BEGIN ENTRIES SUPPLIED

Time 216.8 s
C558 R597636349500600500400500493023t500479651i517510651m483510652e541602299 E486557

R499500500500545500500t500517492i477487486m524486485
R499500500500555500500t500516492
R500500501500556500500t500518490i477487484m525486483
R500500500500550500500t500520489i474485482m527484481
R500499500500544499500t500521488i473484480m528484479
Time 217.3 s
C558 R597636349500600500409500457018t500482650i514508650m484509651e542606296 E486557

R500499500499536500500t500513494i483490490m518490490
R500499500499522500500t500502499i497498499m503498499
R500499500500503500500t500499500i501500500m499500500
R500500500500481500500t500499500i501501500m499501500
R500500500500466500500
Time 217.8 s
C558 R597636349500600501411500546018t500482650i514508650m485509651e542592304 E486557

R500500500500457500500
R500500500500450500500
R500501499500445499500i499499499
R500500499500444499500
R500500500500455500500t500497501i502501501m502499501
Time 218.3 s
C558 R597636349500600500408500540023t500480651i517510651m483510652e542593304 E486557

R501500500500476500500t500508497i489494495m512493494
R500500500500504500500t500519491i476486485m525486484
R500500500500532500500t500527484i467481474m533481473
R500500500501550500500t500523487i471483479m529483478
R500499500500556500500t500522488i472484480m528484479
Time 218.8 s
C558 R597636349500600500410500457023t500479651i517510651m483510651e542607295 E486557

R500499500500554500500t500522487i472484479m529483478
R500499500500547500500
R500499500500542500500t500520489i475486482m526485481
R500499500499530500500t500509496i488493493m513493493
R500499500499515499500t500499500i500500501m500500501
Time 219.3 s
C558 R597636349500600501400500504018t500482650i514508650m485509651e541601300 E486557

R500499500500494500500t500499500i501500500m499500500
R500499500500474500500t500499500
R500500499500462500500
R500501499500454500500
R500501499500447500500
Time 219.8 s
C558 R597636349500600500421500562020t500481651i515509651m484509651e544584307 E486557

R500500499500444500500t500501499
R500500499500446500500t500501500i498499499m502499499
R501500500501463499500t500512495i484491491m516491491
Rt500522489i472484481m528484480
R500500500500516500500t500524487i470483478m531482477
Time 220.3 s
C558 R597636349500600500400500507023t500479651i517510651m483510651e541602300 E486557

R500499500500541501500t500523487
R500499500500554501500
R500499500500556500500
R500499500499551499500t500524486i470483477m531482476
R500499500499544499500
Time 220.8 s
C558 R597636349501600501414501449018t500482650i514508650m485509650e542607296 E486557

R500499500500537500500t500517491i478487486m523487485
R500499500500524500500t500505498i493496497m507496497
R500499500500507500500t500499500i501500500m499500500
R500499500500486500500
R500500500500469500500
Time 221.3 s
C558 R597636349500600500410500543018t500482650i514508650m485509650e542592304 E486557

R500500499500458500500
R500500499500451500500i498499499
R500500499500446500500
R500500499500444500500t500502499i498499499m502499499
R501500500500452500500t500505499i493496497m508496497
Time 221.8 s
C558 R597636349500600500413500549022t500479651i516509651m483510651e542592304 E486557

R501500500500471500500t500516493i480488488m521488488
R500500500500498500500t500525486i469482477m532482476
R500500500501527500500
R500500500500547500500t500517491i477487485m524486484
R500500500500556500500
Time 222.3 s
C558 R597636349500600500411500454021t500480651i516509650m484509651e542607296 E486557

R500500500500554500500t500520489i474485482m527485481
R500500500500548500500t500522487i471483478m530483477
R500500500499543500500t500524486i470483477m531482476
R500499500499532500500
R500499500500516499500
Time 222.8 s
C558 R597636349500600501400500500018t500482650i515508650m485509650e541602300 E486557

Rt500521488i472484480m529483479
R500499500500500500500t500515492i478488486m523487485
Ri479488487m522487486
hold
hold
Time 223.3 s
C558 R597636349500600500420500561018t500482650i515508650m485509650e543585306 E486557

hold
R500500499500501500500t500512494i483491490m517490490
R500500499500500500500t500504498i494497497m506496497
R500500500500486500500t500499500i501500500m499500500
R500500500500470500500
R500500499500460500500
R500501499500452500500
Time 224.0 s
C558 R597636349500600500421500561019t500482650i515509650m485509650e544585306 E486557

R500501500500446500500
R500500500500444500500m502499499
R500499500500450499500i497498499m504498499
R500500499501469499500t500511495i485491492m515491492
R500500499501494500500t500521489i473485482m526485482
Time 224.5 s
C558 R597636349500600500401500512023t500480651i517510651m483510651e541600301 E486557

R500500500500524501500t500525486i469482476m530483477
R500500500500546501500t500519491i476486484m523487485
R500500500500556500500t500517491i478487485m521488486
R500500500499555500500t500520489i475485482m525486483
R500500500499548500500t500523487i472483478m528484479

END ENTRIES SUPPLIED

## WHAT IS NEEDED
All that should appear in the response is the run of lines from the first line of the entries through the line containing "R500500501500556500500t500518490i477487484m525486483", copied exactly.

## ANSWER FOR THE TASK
Time 216.8 s
C558 R597636349500600500400500493023t500479651i517510651m483510652e541602299 E486557

R499500500500545500500t500517492i477487486m524486485
R499500500500555500500t500516492
R500500501500556500500t500518490i477487484m525486483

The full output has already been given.